In vielen Schulen in Flandern findet derzeit der Unterricht im Wechsel in den Klassen und von zuhause aus statt. So ist dies auch der Fall in den flämischen Sonderschulen, doch dort soll ab Mitte März wieder ganztags Präsenzunterricht stattfinden. Das hat auch damit zu tun, dass gerade hier praktischen Unterrichten nur schwerlich über das Homeschooling zu folgen ist. 

Große Vorfreude aber auch Bedenken

Für einige Lehrer und Schüler ist die baldige Möglichkeit, wieder Ganztagsunterricht zu haben, eine gute Sache. Die Lehrpersonen merken, dass ihre Schüler die Schule und den menschlichen Kontakt brauchen. Gerade auch Sonderschulkinder sind auf eine tagtägliche Struktur angewiesen.

Doch einige Schuldirektorien stehen auf der Bremse, wie z.B. Carine Driessens, Direktorin der BuSO-Schule „De Dageraad in Kortessem in der Provinz Limburg: „Wir arbeiten viel rund um das Wohlergehen unserer Schulkinder. Darum sind wir sehr froh darüber, sie wieder regelmäßiger in der Schule begrüßen zu können, doch andererseits, je mehr Leute im Schulgebäude sind, je mehr Maßnahmen müssen wir ergreifen. Wir unterrichten sensible Schüler und daher müssen wir alles daransetzen, das Virus draußen zu halten.“ 

Was sagt Flanderns Bildungsminister Weyts dazu?

Bildungsminister Ben Weyts (N-VA) hatte auf diese Möglichkeiten in den jüngsten Gesprächen mit den Schulträgern in Flandern auf Lockerungen, auf mögliche Schulausflüge und auf mehr Präsenzunterricht gedrängt: „Es ist sicher nicht evident, um unter den heutigen Umständen zu lockern, doch wir hielten es für essentiell, Perspektiven, wie Schulausflüge anzubieten, statt nur hinter dem PC oder in der Klasse zu sitzen.

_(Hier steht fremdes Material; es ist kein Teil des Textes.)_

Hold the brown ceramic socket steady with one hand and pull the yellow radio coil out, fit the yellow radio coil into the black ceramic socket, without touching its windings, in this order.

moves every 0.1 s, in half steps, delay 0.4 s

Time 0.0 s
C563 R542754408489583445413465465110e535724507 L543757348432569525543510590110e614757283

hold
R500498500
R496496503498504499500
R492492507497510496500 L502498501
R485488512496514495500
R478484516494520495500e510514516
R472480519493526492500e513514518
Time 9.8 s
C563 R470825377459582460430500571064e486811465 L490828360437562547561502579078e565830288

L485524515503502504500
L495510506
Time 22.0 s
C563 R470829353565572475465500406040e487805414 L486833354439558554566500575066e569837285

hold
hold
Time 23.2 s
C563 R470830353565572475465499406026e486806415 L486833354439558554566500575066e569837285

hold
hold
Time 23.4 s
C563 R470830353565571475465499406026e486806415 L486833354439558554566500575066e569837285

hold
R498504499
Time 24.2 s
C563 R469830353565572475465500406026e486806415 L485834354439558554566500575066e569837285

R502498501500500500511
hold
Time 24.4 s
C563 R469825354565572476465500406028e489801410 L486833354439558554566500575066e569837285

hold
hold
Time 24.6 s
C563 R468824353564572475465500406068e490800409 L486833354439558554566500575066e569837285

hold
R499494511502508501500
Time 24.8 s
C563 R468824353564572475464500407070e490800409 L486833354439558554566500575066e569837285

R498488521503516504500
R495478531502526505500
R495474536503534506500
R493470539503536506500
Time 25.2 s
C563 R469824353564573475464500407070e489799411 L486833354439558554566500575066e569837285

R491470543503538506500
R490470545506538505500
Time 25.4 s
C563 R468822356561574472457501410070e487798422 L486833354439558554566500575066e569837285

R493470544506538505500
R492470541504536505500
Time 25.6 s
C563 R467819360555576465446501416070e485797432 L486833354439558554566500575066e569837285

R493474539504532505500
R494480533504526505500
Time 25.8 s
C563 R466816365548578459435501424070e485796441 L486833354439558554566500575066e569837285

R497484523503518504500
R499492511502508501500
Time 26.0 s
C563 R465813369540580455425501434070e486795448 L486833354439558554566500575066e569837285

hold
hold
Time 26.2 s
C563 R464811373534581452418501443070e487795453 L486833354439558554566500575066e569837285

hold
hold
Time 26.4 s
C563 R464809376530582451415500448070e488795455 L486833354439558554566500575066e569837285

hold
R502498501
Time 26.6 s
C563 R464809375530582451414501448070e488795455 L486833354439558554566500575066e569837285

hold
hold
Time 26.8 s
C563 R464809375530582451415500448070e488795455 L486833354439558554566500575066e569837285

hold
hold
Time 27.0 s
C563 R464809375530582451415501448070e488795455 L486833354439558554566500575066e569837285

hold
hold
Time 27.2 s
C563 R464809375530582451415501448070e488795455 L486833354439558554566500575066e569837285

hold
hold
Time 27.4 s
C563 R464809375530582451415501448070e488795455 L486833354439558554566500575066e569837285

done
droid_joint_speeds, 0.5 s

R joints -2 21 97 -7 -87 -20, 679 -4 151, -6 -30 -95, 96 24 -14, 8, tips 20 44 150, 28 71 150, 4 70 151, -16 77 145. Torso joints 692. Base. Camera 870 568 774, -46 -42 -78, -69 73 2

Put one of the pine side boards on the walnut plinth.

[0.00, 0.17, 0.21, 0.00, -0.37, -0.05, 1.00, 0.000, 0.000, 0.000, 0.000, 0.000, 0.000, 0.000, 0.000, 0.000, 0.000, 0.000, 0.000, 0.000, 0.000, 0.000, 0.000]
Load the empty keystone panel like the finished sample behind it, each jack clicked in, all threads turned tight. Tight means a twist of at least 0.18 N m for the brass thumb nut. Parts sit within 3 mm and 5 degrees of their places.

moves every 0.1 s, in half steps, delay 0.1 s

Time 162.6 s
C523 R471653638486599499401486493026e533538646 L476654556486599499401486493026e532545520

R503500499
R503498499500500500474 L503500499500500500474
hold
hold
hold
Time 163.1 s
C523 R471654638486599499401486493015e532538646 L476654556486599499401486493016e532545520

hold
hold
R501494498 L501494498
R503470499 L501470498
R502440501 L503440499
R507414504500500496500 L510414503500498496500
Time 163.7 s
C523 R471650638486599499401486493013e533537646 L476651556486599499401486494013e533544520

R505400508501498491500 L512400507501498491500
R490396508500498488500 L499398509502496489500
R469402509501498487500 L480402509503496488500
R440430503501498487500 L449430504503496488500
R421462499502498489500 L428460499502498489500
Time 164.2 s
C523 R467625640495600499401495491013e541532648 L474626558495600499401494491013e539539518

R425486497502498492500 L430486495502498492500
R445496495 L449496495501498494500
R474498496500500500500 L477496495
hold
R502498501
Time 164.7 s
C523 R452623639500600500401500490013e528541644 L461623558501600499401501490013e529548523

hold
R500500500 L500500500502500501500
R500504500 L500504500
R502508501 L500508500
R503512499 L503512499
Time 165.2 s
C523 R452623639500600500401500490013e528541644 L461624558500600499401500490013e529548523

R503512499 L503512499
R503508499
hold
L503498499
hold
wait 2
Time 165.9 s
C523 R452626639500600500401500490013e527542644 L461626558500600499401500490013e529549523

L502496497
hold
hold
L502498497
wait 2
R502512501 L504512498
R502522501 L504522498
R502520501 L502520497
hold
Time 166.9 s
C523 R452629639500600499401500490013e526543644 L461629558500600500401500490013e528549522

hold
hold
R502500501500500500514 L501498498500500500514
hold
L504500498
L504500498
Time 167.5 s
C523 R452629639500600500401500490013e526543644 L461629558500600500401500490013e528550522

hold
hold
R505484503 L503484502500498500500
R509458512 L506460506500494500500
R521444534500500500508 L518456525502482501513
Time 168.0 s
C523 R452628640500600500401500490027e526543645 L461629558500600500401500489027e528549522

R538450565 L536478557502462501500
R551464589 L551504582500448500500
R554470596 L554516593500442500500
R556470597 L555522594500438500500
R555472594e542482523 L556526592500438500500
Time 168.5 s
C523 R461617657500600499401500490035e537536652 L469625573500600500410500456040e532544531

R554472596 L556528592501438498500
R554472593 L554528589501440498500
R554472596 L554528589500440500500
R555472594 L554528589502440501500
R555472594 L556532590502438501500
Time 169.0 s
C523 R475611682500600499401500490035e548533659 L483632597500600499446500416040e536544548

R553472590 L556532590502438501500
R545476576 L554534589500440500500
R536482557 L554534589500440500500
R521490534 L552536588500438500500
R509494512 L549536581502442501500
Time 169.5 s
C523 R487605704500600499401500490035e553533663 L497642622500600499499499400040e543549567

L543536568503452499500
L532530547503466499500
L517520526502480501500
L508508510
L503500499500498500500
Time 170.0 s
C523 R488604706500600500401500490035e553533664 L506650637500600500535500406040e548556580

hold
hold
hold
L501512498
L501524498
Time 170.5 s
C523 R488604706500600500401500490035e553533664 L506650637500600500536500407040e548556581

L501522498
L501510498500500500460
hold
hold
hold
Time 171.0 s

Daneben wollen wir auch erreichen, dass die zweiten und dritten Schuljahre in der Sekundarstufe wieder Kontaktunterricht folgen können. Wir werden die Lage innerhalb der kommenden beiden Wochen analysieren. Dann wissen wir, welchen Einfluss die britische Corona-Variante hat und hoffentlich können wir dann auch für die Kinder gute Beschlüsse fassen.“ 

Freude bei den Reisebusgesellschaften

Infolge der Corona-Maßnahmen in Flandern (und in ganz Belgien) dürfen Schulausflüge nicht mit öffentlichen Verkehrsmitteln durchgeführt werden, um die Gefahr von Ansteckungen mit Corona zu minimieren. Deshalb setzt das Landesbildungsministerium auf die Reisebusgesellschaften, die gerade auch durch Corona kaum bis keine Aufträge haben (es sei denn, sie werden zur Verstärkung von De Lijn im Nahverkehr eingesetzt).

Hier ist die Freude groß, bald wieder Schulklassen befördern zu können. Doch hier gilt es einige Vorschriften zu beachten. Die Kinder müssen einzeln einsteigen und dann nach und nach nach hinten durchgehen und beim Aussteigen müssen sie wiederum einzeln vorgehen und den Bus verlassen. Da sind sowohl die schulischen Begleiter, als auch die Busfahrer gefordert.

Zudem müssen die größeren bzw. die älteren Schüler Mundmasken tragen, das Benutzen der Bustoiletten ist verboten und die Fahrzeuge werden durch Klimaanlagen und bei Zwischenstopps durch das Öffnen der Türen regelmäßig gelüftet.